🤖 AI Summary
Existing robotic manipulation simulation benchmarks suffer from insufficient visual fidelity, leading to a significant domain gap between simulation and reality that undermines their predictive validity. To address this limitation, this work proposes VISER, a high-fidelity visual simulation benchmark that, for the first time, integrates physically based rendering (PBR) materials with multimodal large language models (MLLMs) to enable material-aware part segmentation and retrieval. The benchmark also introduces a large-scale 3D asset dataset and supports scalable scenarios for grasping, placement, and long-horizon tasks. Experimental results demonstrate that VISER achieves an average Pearson correlation coefficient of 0.92 between simulated and real-world performance, substantially enhancing the reliability of simulation-based evaluation and its transferability to real-world settings.
📝 Abstract
Reliable simulation evaluation of robot manipulation policies serves as a high-fidelity proxy for real-world performance.
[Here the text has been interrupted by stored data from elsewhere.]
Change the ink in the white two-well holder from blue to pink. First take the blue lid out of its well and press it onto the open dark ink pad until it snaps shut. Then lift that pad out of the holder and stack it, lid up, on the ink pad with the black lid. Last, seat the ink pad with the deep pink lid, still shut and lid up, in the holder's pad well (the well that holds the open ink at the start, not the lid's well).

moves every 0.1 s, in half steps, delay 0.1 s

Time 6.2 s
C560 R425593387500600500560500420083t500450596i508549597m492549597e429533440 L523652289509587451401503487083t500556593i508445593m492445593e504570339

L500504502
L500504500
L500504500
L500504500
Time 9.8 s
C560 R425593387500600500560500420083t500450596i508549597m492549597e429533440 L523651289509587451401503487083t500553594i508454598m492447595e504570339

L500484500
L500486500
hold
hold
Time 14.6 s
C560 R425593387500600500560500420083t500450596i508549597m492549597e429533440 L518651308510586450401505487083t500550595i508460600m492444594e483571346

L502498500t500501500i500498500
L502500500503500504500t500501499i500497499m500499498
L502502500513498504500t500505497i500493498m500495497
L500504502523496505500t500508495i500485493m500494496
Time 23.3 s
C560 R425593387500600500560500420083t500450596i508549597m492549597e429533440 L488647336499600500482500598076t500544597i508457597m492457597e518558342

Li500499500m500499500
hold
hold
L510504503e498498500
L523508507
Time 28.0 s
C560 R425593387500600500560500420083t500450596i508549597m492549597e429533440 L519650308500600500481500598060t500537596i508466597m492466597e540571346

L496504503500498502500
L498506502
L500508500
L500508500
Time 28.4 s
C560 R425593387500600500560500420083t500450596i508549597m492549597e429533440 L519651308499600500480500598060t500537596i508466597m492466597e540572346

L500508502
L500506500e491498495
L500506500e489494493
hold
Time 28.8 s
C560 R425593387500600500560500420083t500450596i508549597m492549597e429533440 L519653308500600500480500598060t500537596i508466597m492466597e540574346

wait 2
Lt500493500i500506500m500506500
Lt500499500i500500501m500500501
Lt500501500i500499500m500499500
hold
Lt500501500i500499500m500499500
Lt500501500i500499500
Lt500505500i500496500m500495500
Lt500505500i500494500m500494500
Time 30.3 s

Although existing benchmarks cover a wide range of task categories, they lack visual realism, creating a large domain gap between simulation and reality. This undermines the reliability of simulation-based evaluation in predicting real-world performance. To mitigate the sim-to-real visual gap, we conduct a systematic analysis to isolate the effects of lighting and material. Our results show that these factors play a critical role in geometric reasoning and spatial grounding, yet are largely overlooked in existing benchmarks. Motivated by the analysis, we propose VISER, a visually realistic benchmark for evaluating robot manipulation in simulation. VISER features a high-fidelity dataset of over 1,000 3D assets with physically-based rendering (PBR) materials, along with 3D scenes created from these assets through curated layouts or generation. To this end, we propose an automated pipeline leveraging Multi-modal Large Language Models (MLLMs) for material-aware part segmentation and material retrieval, enabling scalable generation of physically plausible assets. Building on the high-fidelity 3D asset dataset, we construct diverse evaluation tasks, such as grasping, placing, and long-horizon tasks, enabling scalable and reproducible assessment of Vision-Language-Action (VLA) models. Our benchmark shows a strong correlation between simulation and real-world performance, achieving an average Pearson correlation coefficient of 0.92 across different policies.